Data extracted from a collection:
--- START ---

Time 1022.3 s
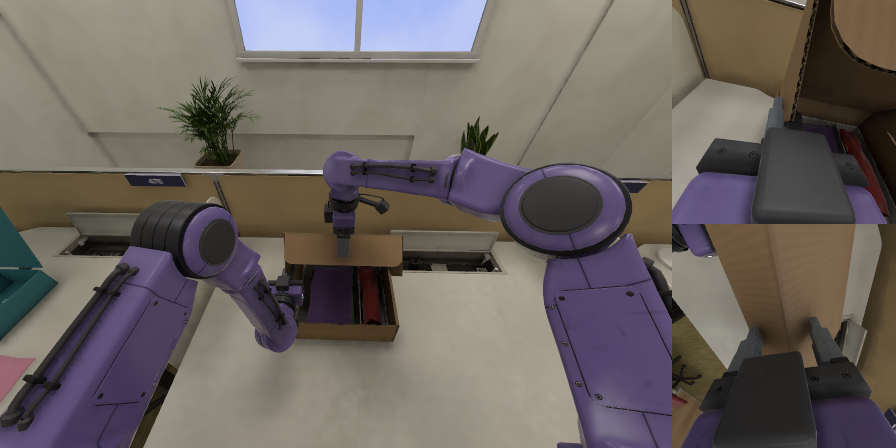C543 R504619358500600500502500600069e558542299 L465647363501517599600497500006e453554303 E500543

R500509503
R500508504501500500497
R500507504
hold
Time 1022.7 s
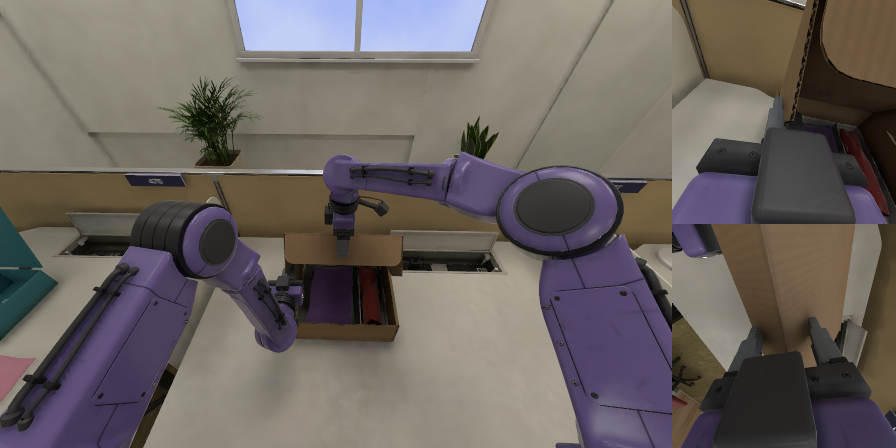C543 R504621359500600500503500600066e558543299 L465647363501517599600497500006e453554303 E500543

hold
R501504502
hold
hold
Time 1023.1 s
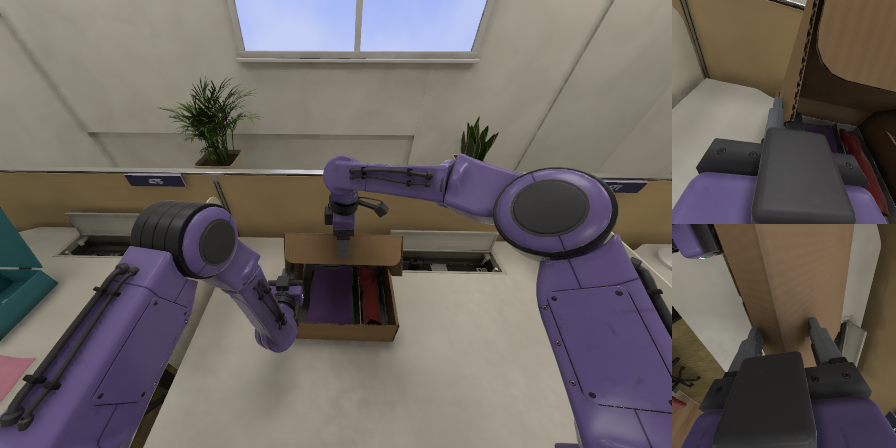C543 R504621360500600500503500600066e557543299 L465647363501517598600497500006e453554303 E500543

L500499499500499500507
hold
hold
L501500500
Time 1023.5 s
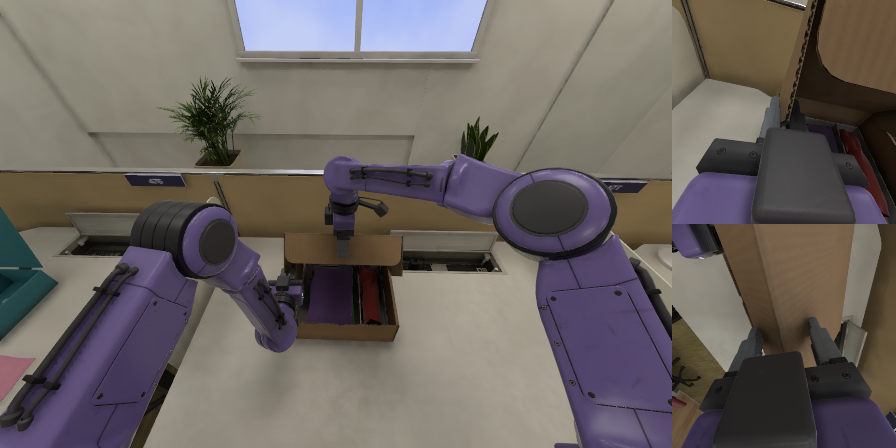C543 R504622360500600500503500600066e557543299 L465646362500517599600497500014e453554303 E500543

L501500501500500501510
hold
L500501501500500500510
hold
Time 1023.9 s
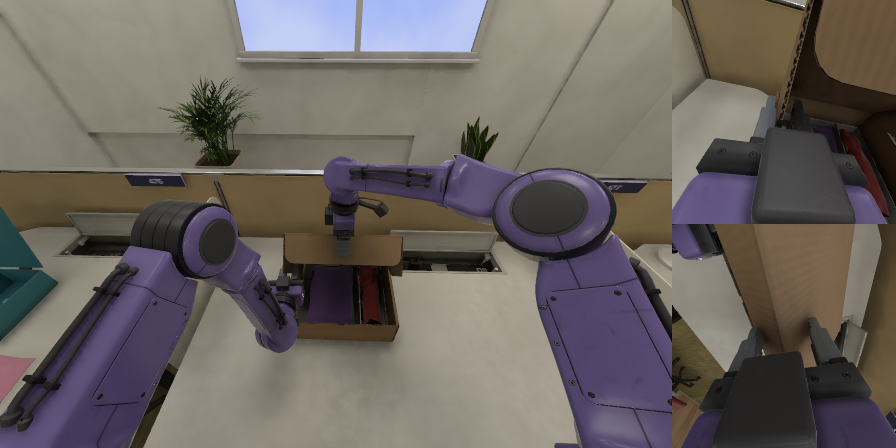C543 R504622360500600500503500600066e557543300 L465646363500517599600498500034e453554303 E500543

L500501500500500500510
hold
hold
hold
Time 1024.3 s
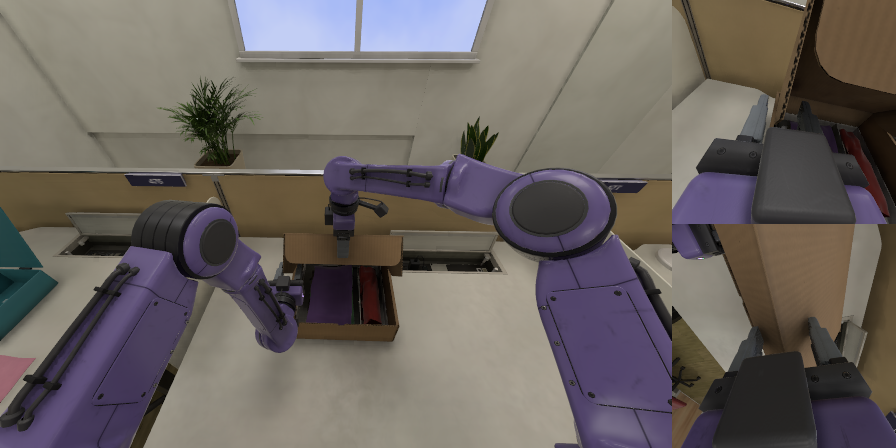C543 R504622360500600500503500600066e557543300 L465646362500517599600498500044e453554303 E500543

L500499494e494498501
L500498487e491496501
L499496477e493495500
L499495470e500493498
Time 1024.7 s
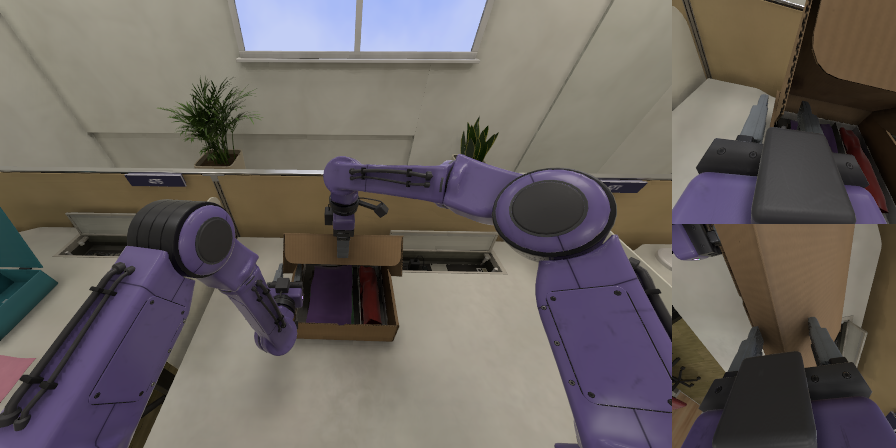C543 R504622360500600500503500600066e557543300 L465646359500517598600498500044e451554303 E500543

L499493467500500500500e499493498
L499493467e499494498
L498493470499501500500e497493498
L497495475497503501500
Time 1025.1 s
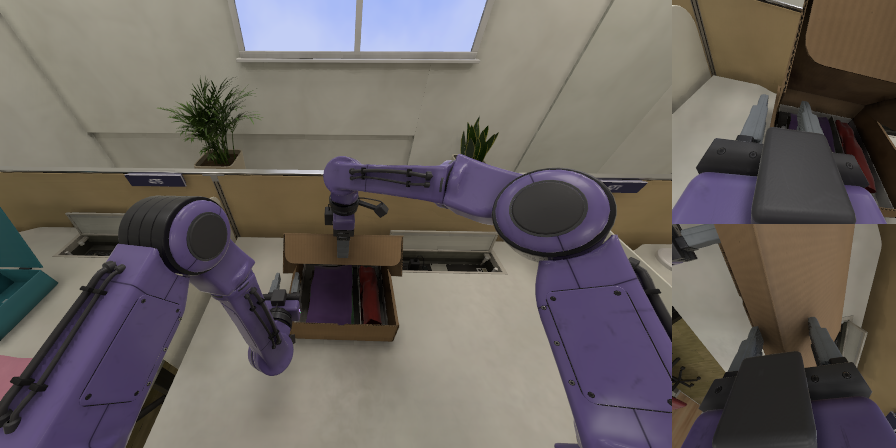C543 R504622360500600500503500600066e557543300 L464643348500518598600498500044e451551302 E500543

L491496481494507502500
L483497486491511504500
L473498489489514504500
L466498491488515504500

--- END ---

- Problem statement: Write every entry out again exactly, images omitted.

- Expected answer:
Time 1022.3 s
C543 R504619358500600500502500600069e558542299 L465647363501517599600497500006e453554303 E500543

R500509503
R500508504501500500497
R500507504
hold
Time 1022.7 s
C543 R504621359500600500503500600066e558543299 L465647363501517599600497500006e453554303 E500543

hold
R501504502
hold
hold
Time 1023.1 s
C543 R504621360500600500503500600066e557543299 L465647363501517598600497500006e453554303 E500543

L500499499500499500507
hold
hold
L501500500
Time 1023.5 s
C543 R504622360500600500503500600066e557543299 L465646362500517599600497500014e453554303 E500543

L501500501500500501510
hold
L500501501500500500510
hold
Time 1023.9 s
C543 R504622360500600500503500600066e557543300 L465646363500517599600498500034e453554303 E500543

L500501500500500500510
hold
hold
hold
Time 1024.3 s
C543 R504622360500600500503500600066e557543300 L465646362500517599600498500044e453554303 E500543

L500499494e494498501
L500498487e491496501
L499496477e493495500
L499495470e500493498
Time 1024.7 s
C543 R504622360500600500503500600066e557543300 L465646359500517598600498500044e451554303 E500543

L499493467500500500500e499493498
L499493467e499494498
L498493470499501500500e497493498
L497495475497503501500
Time 1025.1 s
C543 R504622360500600500503500600066e557543300 L464643348500518598600498500044e451551302 E500543

L491496481494507502500
L483497486491511504500
L473498489489514504500
L466498491488515504500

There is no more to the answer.